Semiconductor industry gains second wind, thanks to IoT and smartphones
THANKS to rising demand for mobile handsets and Internet of Things (IoT) devices, the semiconductor industry is experiencing a bit of a renaissance as demand for chipmaking machines return to pre-2008 financial crisis levels.
Japan’s economy has been pretty lackluster in the near-decade since the financial crisis struck a harsh note for the country’s technology manufacturing sector. However, increasingly complex smartphone innovations and the pervasiveness of IoT devices in homes today has boosted the demand for not only the chips, but their manufacturing equipment.
Three of Japan’s six major chipmaking equipment manufacturers predict they will register a pre-tax profit over the next financial year ending March 2018.
— Evan Kirstel (@evankirstel) May 1, 2017
Nikkei reported Tokyo Electron expects a 37 percent leap in pre-tax profit to JPY216 billion (US$1.89 billion), the first record profit in the years between 2007 and 2016. Peers Disco and Screen Holdings are also looking forward to record highs for their margins. The Semiconductor Equipment Association saidJapanese corporations registered more than JPY180 billion (US$1.6 billion) worth of manufacturing equipment in just February and March.
Tokyo Electron president Toshiki Kawai remarked at the company’s earnings event on April 28 he expected the demand for semiconductors and manufacturing equipment would continue to expand, as noted by Nikkei.
— Social Media Baba (@Twittociate) April 27, 2017
The demand is not just local either, other foreign manufacturers are seeing a significant uptick in the demand for their product. For example, US global leader Applied Materials won a huge number of orders valued at US$4.2 billion in just the first quarter of the year. ASML Holding, from the Netherlands, had €1.9 billion (over US$2 billion) pour in, making up a 45 percent increase in sales.

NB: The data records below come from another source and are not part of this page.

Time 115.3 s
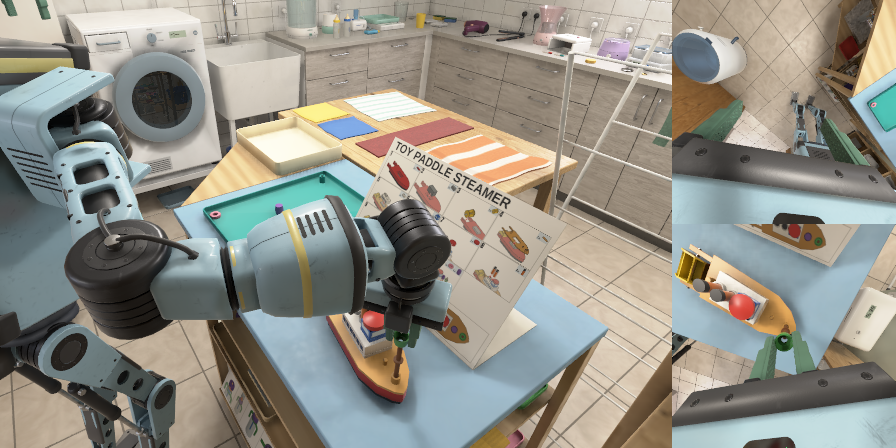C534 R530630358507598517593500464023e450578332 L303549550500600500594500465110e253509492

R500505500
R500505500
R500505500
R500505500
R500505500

Many independent studies have noted global demand for semiconductor grow by six percent in 2017, and particularly on the backs of robust demand for NAND flash memory chips. The increasing application of video streaming across a breadth of devices will require the ability to store large amounts of data, as will IoT devices. As these technologies become more pervasive, the need for powerful memory chips will only go up, particularly as many legacy technologies become obsolete.
Users are no longer accept low-level storage devices, making it imperative for manufacturers to continue producing chips with larger and larger amounts of storage space.
In response to the hunger for more semiconductors, the semiconductor triad of the world – Samsung (South Korea), Semiconductor Manufacturing Co. (Taiwan) and Intel (US) – have begun plans to invest an annual JPY1 trillion (US$8.8 billion) of capital expenditure on semiconductor production.
Some speculate these companies’ move to drive up spending on semiconductors is merely creating a bubble, or a “silicon cycle”, where some goods experience boom and bust periods – this one is merely waiting to pop.